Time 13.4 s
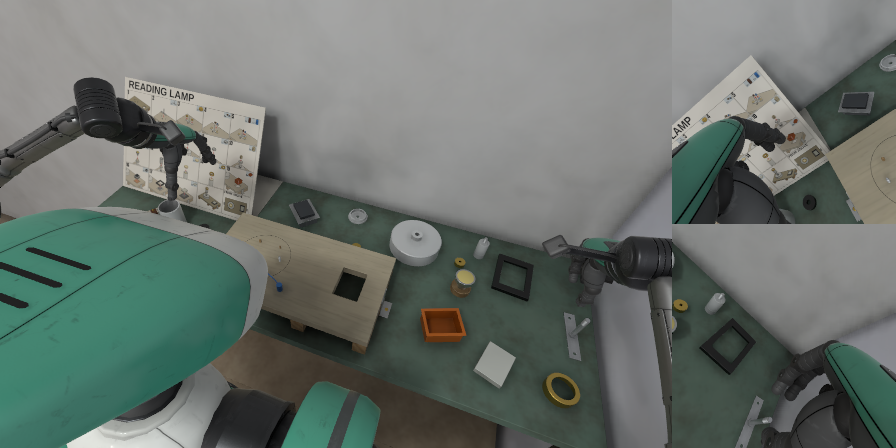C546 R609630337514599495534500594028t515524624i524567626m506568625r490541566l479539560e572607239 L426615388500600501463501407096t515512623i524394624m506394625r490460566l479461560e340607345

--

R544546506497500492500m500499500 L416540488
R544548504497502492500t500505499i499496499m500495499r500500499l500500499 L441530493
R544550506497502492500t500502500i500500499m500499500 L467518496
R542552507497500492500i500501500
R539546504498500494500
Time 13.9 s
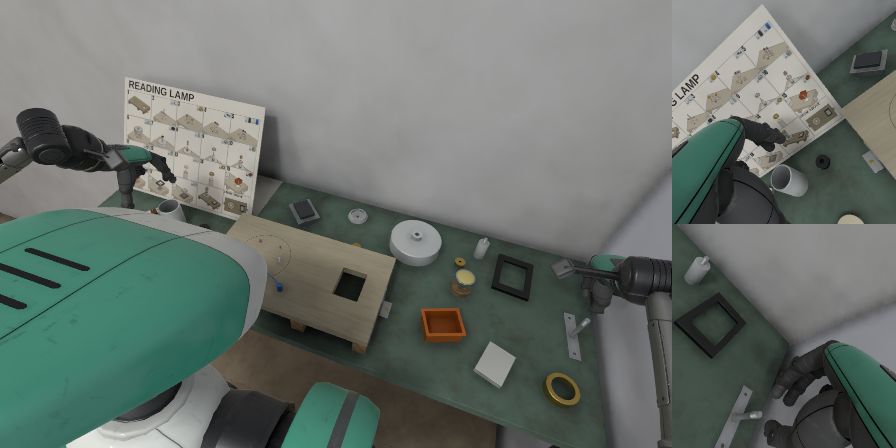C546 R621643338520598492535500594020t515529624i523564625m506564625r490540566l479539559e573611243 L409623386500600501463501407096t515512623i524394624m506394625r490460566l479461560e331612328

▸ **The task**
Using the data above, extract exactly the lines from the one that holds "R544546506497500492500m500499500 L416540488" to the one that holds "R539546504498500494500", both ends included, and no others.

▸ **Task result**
R544546506497500492500m500499500 L416540488
R544548504497502492500t500505499i499496499m500495499r500500499l500500499 L441530493
R544550506497502492500t500502500i500500499m500499500 L467518496
R542552507497500492500i500501500
R539546504498500494500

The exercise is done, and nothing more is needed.